A unos kilómetros, el lago Aydar aparece como un espejismo que resulta ser real. Hay quienes se bañan, quienes simplemente se sientan a mirar el agua sin decir nada. El lujo aquí no es la comodidad, sino el silencio.

 

Samarcanda: belleza y desorden

 

Samarcanda es poesía, sí, pero también caos a las cinco de la tarde en el bazar Siyob. Es una ciudad que brilla, pero no siempre se deja querer. La Plaza del Registán deslumbra con sus madrasas —Ulugh Beg, Sher-Dor, Tilla-Kari—, que parecen diseñadas para ser admiradas desde el asombro. Pero bastan unos pasos hacia los callejones para encontrar ropa tendida, cables eléctricos y una vida que no busca ser fotogénica.

 

 

El mausoleo de Amir Temur impresiona menos por su historia —aunque incluye una supuesta maldición— que por la serenidad de su interior. En el observatorio de Ulugh Beg, aún se conserva el enorme sextante subterráneo, testigo de un tiempo en que mirar el cielo era ciencia, no turismo.

 

 

Shah-i-Zinda, en cambio, no se visita: se recorre como una procesión íntima. Las paredes cubiertas de azulejos vibran con una intensidad difícil de explicar. Aquí sí, el silencio se impone.

 

 

 

Hospitalidad sin guión, detalles que quedan

 

Uzbekistán no siempre es cómodo. A veces es ruidoso, otras contradictorio. Pero nunca es indiferente. La hospitalidad es directa, sin folclore de escaparate. Te ofrecen té. Preguntan de dónde vienes. Te invitan a sentarte. A veces no entienden una palabra de inglés, pero no importa.

 

 

Los trenes cruzan el país a ritmo firme. El TALGO que une las ciudades principales parece fuera de lugar, moderno en medio de lo ancestral. Pero funciona.
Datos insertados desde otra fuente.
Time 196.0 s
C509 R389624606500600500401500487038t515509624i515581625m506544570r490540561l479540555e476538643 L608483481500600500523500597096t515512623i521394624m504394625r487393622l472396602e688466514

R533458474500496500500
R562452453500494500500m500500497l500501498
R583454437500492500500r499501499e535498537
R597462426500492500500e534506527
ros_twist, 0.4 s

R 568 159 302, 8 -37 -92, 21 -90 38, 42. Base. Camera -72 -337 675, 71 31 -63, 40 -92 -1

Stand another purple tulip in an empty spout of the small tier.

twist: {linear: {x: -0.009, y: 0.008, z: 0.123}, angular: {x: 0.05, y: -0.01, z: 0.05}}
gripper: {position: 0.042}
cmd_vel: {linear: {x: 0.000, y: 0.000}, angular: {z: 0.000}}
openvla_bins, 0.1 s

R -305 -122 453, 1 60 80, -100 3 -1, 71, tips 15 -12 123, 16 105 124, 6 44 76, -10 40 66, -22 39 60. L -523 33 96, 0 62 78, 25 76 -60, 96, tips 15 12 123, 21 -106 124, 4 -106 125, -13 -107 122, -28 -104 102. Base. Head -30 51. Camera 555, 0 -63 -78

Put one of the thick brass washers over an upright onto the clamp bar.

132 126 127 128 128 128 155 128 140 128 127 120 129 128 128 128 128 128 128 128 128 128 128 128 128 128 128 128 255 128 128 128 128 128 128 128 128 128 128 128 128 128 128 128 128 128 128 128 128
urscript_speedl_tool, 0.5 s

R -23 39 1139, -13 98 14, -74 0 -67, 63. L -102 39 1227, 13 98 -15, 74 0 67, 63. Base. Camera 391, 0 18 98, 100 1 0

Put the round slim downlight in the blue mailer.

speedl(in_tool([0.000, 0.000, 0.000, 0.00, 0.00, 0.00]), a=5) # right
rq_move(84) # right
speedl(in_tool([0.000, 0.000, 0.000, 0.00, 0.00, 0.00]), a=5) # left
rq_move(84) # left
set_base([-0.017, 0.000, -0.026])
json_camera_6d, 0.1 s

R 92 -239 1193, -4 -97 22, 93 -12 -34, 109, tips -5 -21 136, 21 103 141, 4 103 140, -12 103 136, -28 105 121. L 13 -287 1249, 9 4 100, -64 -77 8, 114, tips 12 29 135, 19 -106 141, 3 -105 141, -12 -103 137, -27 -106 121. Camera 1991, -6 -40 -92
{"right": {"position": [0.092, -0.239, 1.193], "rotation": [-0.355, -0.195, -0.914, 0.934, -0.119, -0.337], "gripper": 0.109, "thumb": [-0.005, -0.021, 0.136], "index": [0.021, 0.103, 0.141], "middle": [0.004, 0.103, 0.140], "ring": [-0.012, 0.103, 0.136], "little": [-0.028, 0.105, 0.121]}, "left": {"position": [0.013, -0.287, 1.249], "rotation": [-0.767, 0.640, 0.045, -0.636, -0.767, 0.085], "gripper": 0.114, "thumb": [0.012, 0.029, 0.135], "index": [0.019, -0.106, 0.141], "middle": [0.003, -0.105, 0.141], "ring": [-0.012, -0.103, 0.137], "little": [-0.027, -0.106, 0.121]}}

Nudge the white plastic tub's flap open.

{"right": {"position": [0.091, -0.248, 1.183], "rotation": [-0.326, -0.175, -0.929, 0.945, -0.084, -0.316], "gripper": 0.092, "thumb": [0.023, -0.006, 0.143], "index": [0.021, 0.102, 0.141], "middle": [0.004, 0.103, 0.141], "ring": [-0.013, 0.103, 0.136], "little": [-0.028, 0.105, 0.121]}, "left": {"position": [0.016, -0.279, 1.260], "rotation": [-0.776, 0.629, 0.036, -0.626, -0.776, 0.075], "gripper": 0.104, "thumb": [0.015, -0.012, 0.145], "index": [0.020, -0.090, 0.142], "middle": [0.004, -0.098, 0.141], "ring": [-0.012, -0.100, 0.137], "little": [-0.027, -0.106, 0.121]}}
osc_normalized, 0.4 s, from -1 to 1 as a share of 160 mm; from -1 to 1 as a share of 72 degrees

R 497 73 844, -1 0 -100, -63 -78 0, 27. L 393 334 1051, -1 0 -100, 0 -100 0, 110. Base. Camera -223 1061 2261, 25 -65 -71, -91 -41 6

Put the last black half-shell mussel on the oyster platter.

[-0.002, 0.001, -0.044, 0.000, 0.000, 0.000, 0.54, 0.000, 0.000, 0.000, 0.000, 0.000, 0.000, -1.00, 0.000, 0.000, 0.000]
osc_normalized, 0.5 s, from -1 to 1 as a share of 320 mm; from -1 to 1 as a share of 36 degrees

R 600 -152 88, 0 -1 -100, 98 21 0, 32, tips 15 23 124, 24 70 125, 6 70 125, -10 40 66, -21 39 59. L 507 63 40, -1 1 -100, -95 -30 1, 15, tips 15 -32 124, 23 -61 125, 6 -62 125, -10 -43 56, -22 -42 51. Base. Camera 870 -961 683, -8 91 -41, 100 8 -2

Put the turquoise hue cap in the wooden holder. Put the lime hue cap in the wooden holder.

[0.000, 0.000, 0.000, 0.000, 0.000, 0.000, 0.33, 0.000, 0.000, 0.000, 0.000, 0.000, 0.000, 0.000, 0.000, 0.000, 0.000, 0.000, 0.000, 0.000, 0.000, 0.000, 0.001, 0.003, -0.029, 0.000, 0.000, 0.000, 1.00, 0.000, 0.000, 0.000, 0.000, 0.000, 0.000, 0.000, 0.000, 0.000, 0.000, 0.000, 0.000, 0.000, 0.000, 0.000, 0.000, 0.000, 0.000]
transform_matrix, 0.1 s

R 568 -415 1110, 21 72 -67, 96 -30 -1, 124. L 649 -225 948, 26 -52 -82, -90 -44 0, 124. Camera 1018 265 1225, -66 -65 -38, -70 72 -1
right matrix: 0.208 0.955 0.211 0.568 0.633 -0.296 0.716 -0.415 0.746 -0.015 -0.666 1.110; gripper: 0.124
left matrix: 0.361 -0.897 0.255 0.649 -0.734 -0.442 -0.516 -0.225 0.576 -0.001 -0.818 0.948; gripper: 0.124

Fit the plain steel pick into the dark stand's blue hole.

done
Y en el vagón comedor, entre platos de arroz y canciones pop rusas, uno siente que el viaje es también lo que ocurre entre destinos.

 

 

 

Uzbekistán: una historia que no acaba

 

No hace falta idealizar Uzbekistán. Lo que ofrece es suficientemente poderoso sin adornos. No es un museo al aire libre, aunque lo parezca por momentos. Es un país que respira, que cambia, que recuerda.

 

 

Viajar aquí no es fácil ni perfecto. Pero es una experiencia que deja huella. Y cuando uno regresa, no recuerda sólo los monumentos. Recuerda la textura de una alfombra tejida a mano, el crujir del pan, el murmullo de una mezquita al atardecer. Cosas pequeñas. Cosas que, juntas, forman algo que se parece mucho a un recuerdo verdadero.